Pourquoi ne lancer ce produit que dans quatre pays ?

Parce que ces pays sont dans une zone économique homogène, avec un même système monétaire, et que notre ancrage y est ancien. Nous avons donc jugé judicieux d’y tester notre nouvelle approche, mais il sera possible de l’étendre ensuite.

BNP Paribas était jusque-là plutôt tourné vers les grands clients commerciaux et leurs salariés. N’est-ce pas là un changement de stratégie ?

Nous sommes une banque universelle, notre démarche consiste à atteindre la plus large clientèle possible avec des produits et des services adaptés. C’est vrai, jouer sur le nombre est nouveau pour nous en Afrique, mais c’est en droite ligne avec ce que nous faisons déjà au niveau mondial en matière de banque de détail. Mon prédécesseur, Amadou Kane, avait commencé à revisiter notre business model ; c’est sur la base de son travail que nous avons décidé de renforcer nos offres.

Vous repositionnez-vous aussi pour vous démarquer de la concurrence, qui devient de plus en plus rude ?

On ne peut pas rester statique dans un marché qui bouge, sinon on régresse. Nous avons des positions solides, puisque nous comptons parmi les trois premiers de chaque marché où nous sommes présents. Pour conserver nos positions, il nous faut rester innovants. Les taux de croissance annoncés sur nos marchés sont bons – entre 5 % et 6 %, voire même 8 % en Côte d’Ivoire -, la gestion des économies s’est nettement améliorée ces dernières années, l’inflation est maîtrisée. Nous ne faisons que nous adapter à ces évolutions.

Allez-vous étendre votre réseau pour vous rapprocher de la nouvelle clientèle visée ?

Nous allons le compléter. Nous avons déjà une centaine d’agences dans ces quatre pays. Ce chiffre va probablement être augmenté de quelques dizaines de points de vente dans les deux ans qui viennent. Pour une meilleure couverture du territoire, nous pourrons être amenés à opérer des ajustements en termes d’organisation, parce que nous allons vers une clientèle dont il faut rester proche. Il nous faudra aussi adapter nos équipes dévolues à ce type de clientèle.

Comptez-vous réaliser des acquisitions sur ces marchés pour aller plus vite ?

Notre objectif premier est de nous développer par croissance interne, aussi bien dans les services aux clients particuliers et professionnels que vers les entreprises. Cela dit, si des opportunités nous paraissent intéressantes et complémentaires à ce que nous faisons déjà, nous les étudierons.

Quel retour attendez-vous de votre nouvelle approche ?

Nous travaillons pour l’avenir.

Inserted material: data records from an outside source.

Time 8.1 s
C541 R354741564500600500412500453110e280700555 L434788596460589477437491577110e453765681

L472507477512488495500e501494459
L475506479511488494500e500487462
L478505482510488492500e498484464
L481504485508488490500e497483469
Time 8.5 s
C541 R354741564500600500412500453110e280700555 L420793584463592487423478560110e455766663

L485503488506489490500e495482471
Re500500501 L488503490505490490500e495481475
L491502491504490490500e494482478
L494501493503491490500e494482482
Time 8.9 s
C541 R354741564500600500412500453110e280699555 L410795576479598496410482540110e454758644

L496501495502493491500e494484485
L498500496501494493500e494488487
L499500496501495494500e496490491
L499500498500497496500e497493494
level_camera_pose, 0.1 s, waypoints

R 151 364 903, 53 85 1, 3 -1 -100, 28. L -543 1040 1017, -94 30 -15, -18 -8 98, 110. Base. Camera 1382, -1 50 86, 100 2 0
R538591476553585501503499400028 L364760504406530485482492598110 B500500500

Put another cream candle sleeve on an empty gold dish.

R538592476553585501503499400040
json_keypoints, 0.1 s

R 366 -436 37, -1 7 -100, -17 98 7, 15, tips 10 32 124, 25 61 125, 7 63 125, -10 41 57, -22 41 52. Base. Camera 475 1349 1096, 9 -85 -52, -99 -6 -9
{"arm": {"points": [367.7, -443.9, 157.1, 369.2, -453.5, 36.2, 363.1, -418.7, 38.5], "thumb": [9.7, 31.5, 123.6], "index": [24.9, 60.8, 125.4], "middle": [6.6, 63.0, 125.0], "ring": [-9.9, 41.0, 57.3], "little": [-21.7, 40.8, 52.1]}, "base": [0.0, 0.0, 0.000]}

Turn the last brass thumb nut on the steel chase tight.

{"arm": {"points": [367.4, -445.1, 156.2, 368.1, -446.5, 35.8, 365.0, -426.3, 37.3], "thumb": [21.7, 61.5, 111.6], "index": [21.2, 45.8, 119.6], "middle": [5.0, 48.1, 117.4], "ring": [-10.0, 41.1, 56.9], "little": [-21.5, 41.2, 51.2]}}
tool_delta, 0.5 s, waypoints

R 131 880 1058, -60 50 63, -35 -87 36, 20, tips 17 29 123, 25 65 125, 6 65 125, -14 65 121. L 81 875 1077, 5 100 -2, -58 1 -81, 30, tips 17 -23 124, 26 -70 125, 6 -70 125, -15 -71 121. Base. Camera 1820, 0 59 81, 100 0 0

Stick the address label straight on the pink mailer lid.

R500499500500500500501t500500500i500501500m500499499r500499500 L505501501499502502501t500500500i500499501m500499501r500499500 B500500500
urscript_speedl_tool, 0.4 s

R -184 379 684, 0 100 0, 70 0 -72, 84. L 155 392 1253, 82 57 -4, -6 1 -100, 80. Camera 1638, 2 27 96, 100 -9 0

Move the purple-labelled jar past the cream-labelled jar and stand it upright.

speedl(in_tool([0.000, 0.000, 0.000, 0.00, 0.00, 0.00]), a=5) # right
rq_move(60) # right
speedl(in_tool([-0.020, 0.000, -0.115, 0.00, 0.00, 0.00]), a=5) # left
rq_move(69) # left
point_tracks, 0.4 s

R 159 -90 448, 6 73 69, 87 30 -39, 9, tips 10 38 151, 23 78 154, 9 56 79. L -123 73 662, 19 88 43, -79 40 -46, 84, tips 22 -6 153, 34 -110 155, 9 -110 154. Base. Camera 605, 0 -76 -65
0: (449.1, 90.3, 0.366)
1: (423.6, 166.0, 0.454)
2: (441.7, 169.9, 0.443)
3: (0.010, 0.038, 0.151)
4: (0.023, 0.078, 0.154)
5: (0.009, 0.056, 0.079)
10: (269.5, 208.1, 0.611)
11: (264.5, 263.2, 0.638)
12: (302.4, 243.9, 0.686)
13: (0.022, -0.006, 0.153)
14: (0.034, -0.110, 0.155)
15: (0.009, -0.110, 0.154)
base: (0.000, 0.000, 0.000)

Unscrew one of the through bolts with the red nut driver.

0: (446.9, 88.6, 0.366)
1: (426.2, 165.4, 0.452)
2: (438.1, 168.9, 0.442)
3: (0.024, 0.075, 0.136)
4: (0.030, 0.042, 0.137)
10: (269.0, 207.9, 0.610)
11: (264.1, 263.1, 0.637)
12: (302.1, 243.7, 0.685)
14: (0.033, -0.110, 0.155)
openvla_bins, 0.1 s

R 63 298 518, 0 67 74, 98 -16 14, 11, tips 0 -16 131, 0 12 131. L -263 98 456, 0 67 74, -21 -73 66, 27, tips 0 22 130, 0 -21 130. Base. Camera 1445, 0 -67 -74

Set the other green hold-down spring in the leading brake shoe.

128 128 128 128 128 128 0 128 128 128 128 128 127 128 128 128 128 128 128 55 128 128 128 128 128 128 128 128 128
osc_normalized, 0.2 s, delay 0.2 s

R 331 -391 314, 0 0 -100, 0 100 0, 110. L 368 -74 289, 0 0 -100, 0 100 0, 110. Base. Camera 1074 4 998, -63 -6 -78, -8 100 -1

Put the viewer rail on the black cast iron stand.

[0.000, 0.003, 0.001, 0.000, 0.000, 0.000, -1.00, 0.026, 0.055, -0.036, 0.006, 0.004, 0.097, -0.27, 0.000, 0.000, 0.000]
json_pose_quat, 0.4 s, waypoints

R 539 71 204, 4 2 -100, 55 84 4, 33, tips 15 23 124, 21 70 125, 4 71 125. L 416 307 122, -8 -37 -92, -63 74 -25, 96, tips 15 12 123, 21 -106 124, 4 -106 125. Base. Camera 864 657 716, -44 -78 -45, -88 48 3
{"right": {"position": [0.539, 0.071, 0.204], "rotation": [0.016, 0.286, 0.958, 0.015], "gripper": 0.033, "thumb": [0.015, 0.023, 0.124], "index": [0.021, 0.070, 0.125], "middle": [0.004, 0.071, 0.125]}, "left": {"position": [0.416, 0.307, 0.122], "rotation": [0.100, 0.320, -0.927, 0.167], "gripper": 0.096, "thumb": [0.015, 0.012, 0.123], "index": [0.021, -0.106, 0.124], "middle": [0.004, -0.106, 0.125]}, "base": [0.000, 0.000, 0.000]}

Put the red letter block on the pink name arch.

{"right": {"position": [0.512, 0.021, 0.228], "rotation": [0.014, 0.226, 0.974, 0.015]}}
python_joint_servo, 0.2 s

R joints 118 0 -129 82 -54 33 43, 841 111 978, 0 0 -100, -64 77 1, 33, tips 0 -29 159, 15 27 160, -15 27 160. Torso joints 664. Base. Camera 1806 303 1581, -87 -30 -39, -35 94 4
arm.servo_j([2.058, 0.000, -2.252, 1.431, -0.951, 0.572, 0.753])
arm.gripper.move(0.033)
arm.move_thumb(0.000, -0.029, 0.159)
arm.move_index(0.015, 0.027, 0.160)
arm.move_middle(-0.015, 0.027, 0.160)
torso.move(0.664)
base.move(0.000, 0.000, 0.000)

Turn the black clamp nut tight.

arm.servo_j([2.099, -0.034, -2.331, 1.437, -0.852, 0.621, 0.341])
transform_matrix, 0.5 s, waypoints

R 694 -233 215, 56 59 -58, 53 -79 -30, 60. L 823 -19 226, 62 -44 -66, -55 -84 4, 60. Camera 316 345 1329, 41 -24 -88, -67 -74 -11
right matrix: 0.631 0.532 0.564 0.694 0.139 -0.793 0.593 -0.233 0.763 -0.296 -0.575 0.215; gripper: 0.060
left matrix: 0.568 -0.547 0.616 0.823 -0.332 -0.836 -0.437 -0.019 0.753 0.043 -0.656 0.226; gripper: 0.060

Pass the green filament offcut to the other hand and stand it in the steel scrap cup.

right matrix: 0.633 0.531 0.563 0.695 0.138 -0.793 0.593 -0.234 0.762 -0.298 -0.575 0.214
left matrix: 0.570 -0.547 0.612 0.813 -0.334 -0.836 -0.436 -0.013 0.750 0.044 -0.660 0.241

Certes, avec Pack Trankil, on ne va pas perdre de l’argent, mais on n’attend pas un retour très important non plus, du moins dans l’immédiat. Ce que nous espérons, c’est qu’avec l’amélioration du niveau de vie, ces nouveaux clients, d’ici deux ou trois ans, seront ouverts à d’autres produits qui seront adaptés à leurs besoins. 

En 2008, vous avez lancé un service de paiement mobile, Orange Money. Quel bilan dressez-vous quatre ans plus tard ?

En termes d’ouvertures de comptes, on a dépassé les objectifs qu’on s’était fixés [2,4 millions de comptes ont été ouverts en Côte d’Ivoire, au Sénégal et au Mali]. En revanche, au niveau des transactions, cela ne progresse pas comme dans certaines zones du monde – Philippines, Kenya ou encore au Botswana. Mais nous avançons. Lancé en Côte d’Ivoire, le produit est désormais disponible au Sénégal et au Mali, et, dans quelques semaines, en Guinée !

Des réformes ont été menées dans les secteurs bancaires de plusieurs pays d’Afrique de l’Ouest, notamment au Nigeria. Avez-vous été tenté par des opportunités ?

Nous avons été, à une certaine époque, l’actionnaire de référence de United Bank for Africa [jusqu’en 1998]. Le Nigeria est donc un marché que nous connaissons très bien. Mais nous ne sommes plus dans une démarche d’acquisition. Pour l’instant, nous observons de loin des pays comme le Ghana et le Nigeria. Mais il n’est pas exclu qu’on s’y intéresse de près dans l’avenir.

En raison de la crise, les banques occidentales sont soumises à des règles plus contraignantes les obligeant à renforcer leurs fonds propres. Quel impact auront ces nouvelles mesures sur vos activités en Afrique ?

Il n’y en aura pas vraiment. Le groupe n’est pas engagé dans des opérations se chiffrant en centaines de milliards en Afrique. Notre réseau sur le continent est important en termes de devenir, mais pour l’instant son poids est réduit par rapport à la taille du groupe.